One or more partition walls 1300 are formed between at least a portion of the plurality of light emitting devices 1200 . The partition wall 1300 is formed between the light emitting devices 1200 to provide a space filled with, for example, the phosphor layer 1700 (see FIG. 16). The partition wall 1300 is formed between the plurality of light emitting devices 1200 to prevent light emitted from the light emitting devices 1200 from being mixed with each other. Additionally, the partition wall 1300 functions as a reflective layer or absorption layer.

The coating layer 1400 is formed surrounding one or more partition walls 1300. As shown in FIG. 10, the coating layer 1400 forms the side surface of the partition wall 1300. The coating layer 1400 forms a lateral slope of the partition wall 1400. The coating layer 1400 is formed to cover the partition wall 1400, and its thickness gradually increases from the top of the partition wall 1400 toward the bottom of the partition wall 1400. That is, the coating layer 1400 is inclined from the top of the partition 1400 toward the light emitting device 1200.

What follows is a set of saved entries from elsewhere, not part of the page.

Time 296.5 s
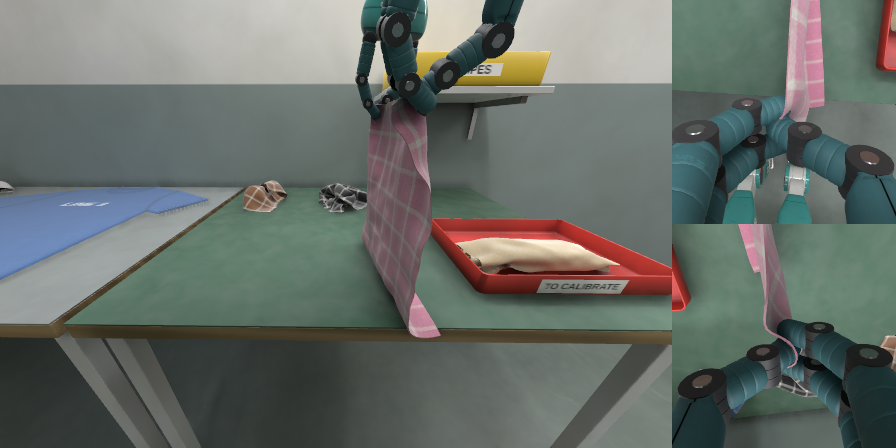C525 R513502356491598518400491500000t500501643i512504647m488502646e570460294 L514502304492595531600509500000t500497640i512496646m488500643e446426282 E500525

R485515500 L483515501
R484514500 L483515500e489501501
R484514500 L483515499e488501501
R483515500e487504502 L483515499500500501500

The coating layer 1400 according to embodiments may form a slope on the side of the partition wall 1300 that could not be realized through the materials of the existing partition wall 1300 itself. The coating layer 1400 causes light emitted from the light emitting device 1200 to be reflected toward the top of the light emitting device 1200 by the coating layer 1400. Additionally, the coating layer 1400 prevents light emitted from the light emitting devices 1200 from crossing the partition wall 1300 and mixing colors with each other.

Through this, the display device 1000 according to embodiments can improve color purity and improve luminous efficiency.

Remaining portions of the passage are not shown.